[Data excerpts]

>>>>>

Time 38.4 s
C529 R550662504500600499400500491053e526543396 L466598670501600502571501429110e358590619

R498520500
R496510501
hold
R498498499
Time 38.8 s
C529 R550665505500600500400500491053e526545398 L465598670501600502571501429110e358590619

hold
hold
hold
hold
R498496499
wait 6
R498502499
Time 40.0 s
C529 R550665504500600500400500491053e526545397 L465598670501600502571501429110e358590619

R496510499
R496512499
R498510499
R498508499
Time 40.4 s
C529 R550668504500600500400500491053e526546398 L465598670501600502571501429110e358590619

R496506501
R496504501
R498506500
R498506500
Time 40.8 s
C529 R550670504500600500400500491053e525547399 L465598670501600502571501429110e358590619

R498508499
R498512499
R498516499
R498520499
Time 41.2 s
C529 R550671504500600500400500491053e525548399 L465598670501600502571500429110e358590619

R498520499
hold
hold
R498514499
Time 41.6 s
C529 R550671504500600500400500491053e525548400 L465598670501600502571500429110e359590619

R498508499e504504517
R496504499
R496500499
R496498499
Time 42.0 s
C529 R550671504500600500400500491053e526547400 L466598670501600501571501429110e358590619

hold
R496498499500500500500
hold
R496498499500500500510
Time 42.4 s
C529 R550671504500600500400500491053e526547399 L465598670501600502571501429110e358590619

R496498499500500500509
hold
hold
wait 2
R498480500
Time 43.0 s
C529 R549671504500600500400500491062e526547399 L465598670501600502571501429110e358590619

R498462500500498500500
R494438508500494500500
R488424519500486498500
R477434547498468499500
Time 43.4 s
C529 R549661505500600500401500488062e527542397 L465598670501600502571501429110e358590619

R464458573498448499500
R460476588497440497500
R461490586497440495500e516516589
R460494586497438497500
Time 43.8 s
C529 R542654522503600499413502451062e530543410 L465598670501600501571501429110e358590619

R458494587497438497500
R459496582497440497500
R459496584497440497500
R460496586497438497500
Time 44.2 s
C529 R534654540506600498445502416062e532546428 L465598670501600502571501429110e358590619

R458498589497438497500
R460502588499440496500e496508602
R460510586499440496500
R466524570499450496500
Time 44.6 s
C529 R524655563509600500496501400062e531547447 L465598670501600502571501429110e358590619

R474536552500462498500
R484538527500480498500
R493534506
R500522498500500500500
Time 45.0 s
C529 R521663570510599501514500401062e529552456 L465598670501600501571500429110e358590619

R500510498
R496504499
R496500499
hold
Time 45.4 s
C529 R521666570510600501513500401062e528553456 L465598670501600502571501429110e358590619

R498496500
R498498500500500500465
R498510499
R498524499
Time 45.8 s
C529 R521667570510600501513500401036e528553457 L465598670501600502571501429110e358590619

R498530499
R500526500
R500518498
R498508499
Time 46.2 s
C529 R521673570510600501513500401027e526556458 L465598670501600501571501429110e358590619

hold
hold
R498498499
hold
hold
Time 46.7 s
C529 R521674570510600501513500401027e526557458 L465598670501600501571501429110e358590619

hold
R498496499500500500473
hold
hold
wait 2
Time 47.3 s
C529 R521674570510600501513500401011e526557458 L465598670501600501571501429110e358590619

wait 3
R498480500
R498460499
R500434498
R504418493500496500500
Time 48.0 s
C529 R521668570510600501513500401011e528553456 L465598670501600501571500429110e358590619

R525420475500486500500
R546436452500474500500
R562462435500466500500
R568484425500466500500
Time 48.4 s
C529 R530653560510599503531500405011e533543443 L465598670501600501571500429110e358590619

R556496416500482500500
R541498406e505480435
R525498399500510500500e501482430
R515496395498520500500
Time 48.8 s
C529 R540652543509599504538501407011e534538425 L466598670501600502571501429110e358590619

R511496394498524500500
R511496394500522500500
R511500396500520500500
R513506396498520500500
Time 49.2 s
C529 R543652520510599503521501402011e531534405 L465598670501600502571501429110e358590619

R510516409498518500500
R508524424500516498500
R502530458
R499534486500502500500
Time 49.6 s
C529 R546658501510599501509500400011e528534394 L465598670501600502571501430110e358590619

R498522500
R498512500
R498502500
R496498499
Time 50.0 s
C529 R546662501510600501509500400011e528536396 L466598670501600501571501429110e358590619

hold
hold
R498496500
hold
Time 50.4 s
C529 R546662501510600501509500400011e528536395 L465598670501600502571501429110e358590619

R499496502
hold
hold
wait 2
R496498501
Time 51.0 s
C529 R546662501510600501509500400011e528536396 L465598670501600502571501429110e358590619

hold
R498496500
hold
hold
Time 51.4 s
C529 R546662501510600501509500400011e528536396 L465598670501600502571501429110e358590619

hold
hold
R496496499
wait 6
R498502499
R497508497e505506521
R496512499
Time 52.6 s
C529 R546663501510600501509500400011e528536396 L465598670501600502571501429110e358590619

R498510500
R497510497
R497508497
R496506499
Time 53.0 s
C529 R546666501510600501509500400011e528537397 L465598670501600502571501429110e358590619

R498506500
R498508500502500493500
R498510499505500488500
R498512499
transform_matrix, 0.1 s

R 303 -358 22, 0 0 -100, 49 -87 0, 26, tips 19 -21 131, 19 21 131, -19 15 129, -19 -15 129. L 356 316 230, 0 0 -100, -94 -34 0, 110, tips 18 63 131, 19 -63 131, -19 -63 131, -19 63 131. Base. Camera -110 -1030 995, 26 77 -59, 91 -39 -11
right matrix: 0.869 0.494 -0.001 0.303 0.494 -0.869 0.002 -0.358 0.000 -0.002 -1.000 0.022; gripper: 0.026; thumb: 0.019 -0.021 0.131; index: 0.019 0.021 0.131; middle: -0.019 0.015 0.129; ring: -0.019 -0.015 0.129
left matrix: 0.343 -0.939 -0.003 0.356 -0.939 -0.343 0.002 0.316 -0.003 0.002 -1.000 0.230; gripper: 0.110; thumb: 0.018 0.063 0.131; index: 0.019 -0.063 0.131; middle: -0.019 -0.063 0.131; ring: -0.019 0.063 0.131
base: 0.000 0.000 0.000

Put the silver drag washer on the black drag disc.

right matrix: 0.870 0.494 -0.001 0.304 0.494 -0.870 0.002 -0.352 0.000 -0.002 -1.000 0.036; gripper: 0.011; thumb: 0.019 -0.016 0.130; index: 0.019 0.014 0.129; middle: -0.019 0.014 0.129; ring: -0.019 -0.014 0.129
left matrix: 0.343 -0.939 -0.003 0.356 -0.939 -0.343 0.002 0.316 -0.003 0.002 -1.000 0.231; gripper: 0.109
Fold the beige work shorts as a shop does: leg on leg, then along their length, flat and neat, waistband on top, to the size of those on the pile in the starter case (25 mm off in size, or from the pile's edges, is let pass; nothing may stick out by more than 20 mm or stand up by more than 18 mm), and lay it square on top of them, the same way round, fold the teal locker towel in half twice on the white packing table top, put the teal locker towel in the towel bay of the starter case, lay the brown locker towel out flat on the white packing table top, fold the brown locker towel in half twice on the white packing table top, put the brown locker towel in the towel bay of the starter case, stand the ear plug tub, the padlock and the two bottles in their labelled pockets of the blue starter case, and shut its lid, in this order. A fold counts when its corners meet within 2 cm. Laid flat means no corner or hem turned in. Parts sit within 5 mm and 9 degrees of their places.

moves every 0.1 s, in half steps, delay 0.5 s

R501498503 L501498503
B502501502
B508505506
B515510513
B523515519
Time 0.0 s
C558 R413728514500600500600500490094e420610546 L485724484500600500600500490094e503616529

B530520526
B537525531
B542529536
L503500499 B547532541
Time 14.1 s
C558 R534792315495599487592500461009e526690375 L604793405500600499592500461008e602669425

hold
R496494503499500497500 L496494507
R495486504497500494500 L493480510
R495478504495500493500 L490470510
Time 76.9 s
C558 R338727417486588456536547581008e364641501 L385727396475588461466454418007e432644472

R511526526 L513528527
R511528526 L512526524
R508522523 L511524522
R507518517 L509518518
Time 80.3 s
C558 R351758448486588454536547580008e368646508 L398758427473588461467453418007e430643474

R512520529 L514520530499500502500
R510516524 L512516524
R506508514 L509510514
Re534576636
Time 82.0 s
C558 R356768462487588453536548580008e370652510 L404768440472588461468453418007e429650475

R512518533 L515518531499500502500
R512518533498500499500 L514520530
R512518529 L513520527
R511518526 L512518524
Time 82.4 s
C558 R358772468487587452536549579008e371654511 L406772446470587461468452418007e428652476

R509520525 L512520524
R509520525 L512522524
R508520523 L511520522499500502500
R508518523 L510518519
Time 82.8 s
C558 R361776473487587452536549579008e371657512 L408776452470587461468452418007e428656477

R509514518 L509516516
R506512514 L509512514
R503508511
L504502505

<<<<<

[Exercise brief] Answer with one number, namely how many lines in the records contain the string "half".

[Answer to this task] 2